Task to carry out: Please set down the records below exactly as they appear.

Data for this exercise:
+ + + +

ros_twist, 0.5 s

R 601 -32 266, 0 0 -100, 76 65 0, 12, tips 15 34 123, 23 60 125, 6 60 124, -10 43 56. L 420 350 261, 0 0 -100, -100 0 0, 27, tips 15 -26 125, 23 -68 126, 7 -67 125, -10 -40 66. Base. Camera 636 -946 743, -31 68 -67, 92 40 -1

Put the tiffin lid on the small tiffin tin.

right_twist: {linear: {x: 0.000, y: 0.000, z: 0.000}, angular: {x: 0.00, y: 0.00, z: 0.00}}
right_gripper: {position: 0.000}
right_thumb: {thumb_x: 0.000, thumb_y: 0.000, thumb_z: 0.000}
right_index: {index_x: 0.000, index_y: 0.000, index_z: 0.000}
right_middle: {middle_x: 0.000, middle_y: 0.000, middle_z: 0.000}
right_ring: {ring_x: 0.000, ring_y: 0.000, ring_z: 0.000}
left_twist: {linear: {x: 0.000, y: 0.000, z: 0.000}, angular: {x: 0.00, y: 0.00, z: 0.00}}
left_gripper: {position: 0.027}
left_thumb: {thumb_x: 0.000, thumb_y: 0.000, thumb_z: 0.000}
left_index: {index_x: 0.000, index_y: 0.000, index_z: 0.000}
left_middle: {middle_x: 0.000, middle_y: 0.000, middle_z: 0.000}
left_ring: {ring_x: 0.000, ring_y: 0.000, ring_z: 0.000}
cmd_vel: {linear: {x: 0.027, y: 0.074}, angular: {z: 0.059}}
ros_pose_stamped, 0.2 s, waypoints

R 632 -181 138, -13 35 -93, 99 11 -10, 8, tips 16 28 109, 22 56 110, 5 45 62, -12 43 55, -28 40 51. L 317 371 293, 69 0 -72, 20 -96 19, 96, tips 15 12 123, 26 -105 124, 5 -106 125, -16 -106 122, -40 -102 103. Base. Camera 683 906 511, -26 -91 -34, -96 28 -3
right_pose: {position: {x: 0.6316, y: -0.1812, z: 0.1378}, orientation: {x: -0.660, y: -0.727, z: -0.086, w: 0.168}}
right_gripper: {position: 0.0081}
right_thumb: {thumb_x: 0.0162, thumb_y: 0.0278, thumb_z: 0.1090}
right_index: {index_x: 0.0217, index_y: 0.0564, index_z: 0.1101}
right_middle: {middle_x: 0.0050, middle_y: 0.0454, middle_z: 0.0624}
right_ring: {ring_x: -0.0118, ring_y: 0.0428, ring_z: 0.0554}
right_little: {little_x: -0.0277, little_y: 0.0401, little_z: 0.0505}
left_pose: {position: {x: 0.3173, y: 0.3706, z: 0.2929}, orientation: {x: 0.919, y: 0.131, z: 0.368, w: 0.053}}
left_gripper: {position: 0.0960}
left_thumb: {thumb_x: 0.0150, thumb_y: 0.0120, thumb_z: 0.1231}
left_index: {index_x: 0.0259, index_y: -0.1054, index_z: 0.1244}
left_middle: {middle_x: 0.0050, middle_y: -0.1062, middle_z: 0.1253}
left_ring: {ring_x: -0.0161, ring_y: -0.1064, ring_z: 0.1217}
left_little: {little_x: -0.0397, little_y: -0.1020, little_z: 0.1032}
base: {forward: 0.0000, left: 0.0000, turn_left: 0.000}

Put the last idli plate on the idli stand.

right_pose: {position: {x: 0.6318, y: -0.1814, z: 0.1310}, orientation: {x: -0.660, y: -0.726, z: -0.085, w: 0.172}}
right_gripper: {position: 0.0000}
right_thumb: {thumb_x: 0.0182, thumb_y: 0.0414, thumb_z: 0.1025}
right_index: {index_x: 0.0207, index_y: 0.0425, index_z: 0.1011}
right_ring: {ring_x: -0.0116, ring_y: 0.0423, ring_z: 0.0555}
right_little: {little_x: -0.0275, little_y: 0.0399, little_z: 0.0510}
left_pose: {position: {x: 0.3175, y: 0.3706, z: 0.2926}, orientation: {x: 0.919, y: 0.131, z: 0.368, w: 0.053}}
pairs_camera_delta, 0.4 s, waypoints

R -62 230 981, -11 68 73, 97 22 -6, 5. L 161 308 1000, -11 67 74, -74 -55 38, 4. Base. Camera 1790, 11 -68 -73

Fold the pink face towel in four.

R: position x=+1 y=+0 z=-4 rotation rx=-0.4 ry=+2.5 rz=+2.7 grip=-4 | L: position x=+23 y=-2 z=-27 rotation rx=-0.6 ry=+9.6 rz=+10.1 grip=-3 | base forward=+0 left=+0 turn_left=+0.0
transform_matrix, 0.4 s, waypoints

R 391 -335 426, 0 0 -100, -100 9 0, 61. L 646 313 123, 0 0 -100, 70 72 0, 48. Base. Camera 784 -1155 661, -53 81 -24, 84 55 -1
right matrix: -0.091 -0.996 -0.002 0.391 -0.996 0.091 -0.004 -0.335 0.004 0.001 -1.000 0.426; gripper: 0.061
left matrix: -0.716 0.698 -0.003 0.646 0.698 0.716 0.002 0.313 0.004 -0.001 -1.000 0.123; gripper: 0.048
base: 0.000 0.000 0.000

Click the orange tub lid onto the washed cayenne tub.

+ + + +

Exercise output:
ros_twist, 0.5 s

R 601 -32 266, 0 0 -100, 76 65 0, 12, tips 15 34 123, 23 60 125, 6 60 124, -10 43 56. L 420 350 261, 0 0 -100, -100 0 0, 27, tips 15 -26 125, 23 -68 126, 7 -67 125, -10 -40 66. Base. Camera 636 -946 743, -31 68 -67, 92 40 -1

Put the tiffin lid on the small tiffin tin.

right_twist: {linear: {x: 0.000, y: 0.000, z: 0.000}, angular: {x: 0.00, y: 0.00, z: 0.00}}
right_gripper: {position: 0.000}
right_thumb: {thumb_x: 0.000, thumb_y: 0.000, thumb_z: 0.000}
right_index: {index_x: 0.000, index_y: 0.000, index_z: 0.000}
right_middle: {middle_x: 0.000, middle_y: 0.000, middle_z: 0.000}
right_ring: {ring_x: 0.000, ring_y: 0.000, ring_z: 0.000}
left_twist: {linear: {x: 0.000, y: 0.000, z: 0.000}, angular: {x: 0.00, y: 0.00, z: 0.00}}
left_gripper: {position: 0.027}
left_thumb: {thumb_x: 0.000, thumb_y: 0.000, thumb_z: 0.000}
left_index: {index_x: 0.000, index_y: 0.000, index_z: 0.000}
left_middle: {middle_x: 0.000, middle_y: 0.000, middle_z: 0.000}
left_ring: {ring_x: 0.000, ring_y: 0.000, ring_z: 0.000}
cmd_vel: {linear: {x: 0.027, y: 0.074}, angular: {z: 0.059}}
ros_pose_stamped, 0.2 s, waypoints

R 632 -181 138, -13 35 -93, 99 11 -10, 8, tips 16 28 109, 22 56 110, 5 45 62, -12 43 55, -28 40 51. L 317 371 293, 69 0 -72, 20 -96 19, 96, tips 15 12 123, 26 -105 124, 5 -106 125, -16 -106 122, -40 -102 103. Base. Camera 683 906 511, -26 -91 -34, -96 28 -3
right_pose: {position: {x: 0.6316, y: -0.1812, z: 0.1378}, orientation: {x: -0.660, y: -0.727, z: -0.086, w: 0.168}}
right_gripper: {position: 0.0081}
right_thumb: {thumb_x: 0.0162, thumb_y: 0.0278, thumb_z: 0.1090}
right_index: {index_x: 0.0217, index_y: 0.0564, index_z: 0.1101}
right_middle: {middle_x: 0.0050, middle_y: 0.0454, middle_z: 0.0624}
right_ring: {ring_x: -0.0118, ring_y: 0.0428, ring_z: 0.0554}
right_little: {little_x: -0.0277, little_y: 0.0401, little_z: 0.0505}
left_pose: {position: {x: 0.3173, y: 0.3706, z: 0.2929}, orientation: {x: 0.919, y: 0.131, z: 0.368, w: 0.053}}
left_gripper: {position: 0.0960}
left_thumb: {thumb_x: 0.0150, thumb_y: 0.0120, thumb_z: 0.1231}
left_index: {index_x: 0.0259, index_y: -0.1054, index_z: 0.1244}
left_middle: {middle_x: 0.0050, middle_y: -0.1062, middle_z: 0.1253}
left_ring: {ring_x: -0.0161, ring_y: -0.1064, ring_z: 0.1217}
left_little: {little_x: -0.0397, little_y: -0.1020, little_z: 0.1032}
base: {forward: 0.0000, left: 0.0000, turn_left: 0.000}

Put the last idli plate on the idli stand.

right_pose: {position: {x: 0.6318, y: -0.1814, z: 0.1310}, orientation: {x: -0.660, y: -0.726, z: -0.085, w: 0.172}}
right_gripper: {position: 0.0000}
right_thumb: {thumb_x: 0.0182, thumb_y: 0.0414, thumb_z: 0.1025}
right_index: {index_x: 0.0207, index_y: 0.0425, index_z: 0.1011}
right_ring: {ring_x: -0.0116, ring_y: 0.0423, ring_z: 0.0555}
right_little: {little_x: -0.0275, little_y: 0.0399, little_z: 0.0510}
left_pose: {position: {x: 0.3175, y: 0.3706, z: 0.2926}, orientation: {x: 0.919, y: 0.131, z: 0.368, w: 0.053}}
pairs_camera_delta, 0.4 s, waypoints

R -62 230 981, -11 68 73, 97 22 -6, 5. L 161 308 1000, -11 67 74, -74 -55 38, 4. Base. Camera 1790, 11 -68 -73

Fold the pink face towel in four.

R: position x=+1 y=+0 z=-4 rotation rx=-0.4 ry=+2.5 rz=+2.7 grip=-4 | L: position x=+23 y=-2 z=-27 rotation rx=-0.6 ry=+9.6 rz=+10.1 grip=-3 | base forward=+0 left=+0 turn_left=+0.0
transform_matrix, 0.4 s, waypoints

R 391 -335 426, 0 0 -100, -100 9 0, 61. L 646 313 123, 0 0 -100, 70 72 0, 48. Base. Camera 784 -1155 661, -53 81 -24, 84 55 -1
right matrix: -0.091 -0.996 -0.002 0.391 -0.996 0.091 -0.004 -0.335 0.004 0.001 -1.000 0.426; gripper: 0.061
left matrix: -0.716 0.698 -0.003 0.646 0.698 0.716 0.002 0.313 0.004 -0.001 -1.000 0.123; gripper: 0.048
base: 0.000 0.000 0.000

Click the orange tub lid onto the washed cayenne tub.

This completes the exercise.